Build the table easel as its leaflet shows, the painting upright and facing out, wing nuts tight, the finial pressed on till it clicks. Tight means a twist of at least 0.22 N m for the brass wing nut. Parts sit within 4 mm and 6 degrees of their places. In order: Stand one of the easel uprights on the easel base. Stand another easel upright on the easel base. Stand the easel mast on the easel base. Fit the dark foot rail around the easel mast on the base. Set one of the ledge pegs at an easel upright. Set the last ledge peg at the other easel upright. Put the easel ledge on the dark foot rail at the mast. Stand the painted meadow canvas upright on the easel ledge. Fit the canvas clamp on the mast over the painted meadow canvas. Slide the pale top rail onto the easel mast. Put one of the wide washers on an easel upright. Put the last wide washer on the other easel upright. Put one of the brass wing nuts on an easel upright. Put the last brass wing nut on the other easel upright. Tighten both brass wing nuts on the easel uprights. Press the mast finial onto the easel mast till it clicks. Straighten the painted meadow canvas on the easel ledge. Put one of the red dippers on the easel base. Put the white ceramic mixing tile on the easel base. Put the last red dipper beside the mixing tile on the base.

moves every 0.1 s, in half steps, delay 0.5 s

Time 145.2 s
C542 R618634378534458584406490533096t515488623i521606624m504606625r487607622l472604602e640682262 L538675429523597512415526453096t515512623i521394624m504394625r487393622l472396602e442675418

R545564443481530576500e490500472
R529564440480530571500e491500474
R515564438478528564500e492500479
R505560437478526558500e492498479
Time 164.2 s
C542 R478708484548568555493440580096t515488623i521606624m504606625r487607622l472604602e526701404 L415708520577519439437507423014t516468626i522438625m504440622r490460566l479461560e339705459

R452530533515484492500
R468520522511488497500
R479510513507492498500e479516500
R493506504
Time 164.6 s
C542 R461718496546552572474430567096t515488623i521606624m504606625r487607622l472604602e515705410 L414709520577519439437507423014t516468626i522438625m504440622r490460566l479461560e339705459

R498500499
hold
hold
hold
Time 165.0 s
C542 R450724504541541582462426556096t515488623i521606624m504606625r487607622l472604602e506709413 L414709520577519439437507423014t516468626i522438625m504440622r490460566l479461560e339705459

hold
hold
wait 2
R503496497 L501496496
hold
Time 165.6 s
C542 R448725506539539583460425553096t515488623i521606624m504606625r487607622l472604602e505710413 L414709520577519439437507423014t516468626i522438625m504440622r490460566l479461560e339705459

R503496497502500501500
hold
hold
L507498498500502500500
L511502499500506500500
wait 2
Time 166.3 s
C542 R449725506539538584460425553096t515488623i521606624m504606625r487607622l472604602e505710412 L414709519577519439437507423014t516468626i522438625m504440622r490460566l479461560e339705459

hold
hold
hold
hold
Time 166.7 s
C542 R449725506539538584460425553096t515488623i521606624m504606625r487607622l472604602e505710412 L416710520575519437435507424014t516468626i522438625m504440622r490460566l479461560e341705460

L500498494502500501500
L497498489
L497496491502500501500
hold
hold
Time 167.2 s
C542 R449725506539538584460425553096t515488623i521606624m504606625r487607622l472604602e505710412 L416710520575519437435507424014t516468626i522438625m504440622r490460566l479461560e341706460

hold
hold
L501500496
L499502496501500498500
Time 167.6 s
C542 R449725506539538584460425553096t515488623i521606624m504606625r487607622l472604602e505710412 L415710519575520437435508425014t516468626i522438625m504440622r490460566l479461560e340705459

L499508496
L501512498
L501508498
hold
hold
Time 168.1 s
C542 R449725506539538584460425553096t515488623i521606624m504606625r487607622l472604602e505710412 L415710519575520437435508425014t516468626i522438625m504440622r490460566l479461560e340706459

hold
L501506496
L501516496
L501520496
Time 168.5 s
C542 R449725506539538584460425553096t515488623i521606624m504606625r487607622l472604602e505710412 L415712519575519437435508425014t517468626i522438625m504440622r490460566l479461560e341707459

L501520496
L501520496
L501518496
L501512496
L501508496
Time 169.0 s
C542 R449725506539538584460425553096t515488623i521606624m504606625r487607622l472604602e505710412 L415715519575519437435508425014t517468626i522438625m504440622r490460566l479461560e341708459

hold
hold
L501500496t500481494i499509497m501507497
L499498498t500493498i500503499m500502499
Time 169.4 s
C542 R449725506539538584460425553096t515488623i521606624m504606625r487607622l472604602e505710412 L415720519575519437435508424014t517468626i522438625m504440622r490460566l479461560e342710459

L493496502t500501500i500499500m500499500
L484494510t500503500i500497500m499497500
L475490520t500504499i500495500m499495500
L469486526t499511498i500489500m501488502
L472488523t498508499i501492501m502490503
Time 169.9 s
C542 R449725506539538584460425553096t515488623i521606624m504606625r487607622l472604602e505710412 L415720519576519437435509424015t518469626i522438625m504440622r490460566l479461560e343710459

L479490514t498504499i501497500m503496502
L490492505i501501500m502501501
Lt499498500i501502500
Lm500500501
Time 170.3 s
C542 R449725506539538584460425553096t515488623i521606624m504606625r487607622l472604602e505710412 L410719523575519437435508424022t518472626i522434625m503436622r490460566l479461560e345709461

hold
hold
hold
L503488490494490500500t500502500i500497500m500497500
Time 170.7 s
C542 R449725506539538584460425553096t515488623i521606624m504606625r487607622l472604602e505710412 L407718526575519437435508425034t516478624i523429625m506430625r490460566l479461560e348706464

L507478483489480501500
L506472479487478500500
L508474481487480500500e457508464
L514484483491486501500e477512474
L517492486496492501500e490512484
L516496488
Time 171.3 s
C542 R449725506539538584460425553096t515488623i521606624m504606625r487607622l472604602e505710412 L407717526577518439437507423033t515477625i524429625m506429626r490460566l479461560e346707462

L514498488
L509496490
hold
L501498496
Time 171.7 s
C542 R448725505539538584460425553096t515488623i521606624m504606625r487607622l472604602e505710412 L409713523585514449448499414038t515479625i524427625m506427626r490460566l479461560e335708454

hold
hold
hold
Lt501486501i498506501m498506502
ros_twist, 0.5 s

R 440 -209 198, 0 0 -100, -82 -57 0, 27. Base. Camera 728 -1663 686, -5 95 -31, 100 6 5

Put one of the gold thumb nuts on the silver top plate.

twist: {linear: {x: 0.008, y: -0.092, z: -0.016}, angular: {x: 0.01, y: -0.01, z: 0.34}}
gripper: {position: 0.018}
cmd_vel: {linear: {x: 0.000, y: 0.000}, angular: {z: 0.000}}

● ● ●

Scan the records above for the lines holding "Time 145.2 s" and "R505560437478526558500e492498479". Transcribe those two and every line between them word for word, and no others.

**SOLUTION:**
Time 145.2 s
C542 R618634378534458584406490533096t515488623i521606624m504606625r487607622l472604602e640682262 L538675429523597512415526453096t515512623i521394624m504394625r487393622l472396602e442675418

R545564443481530576500e490500472
R529564440480530571500e491500474
R515564438478528564500e492500479
R505560437478526558500e492498479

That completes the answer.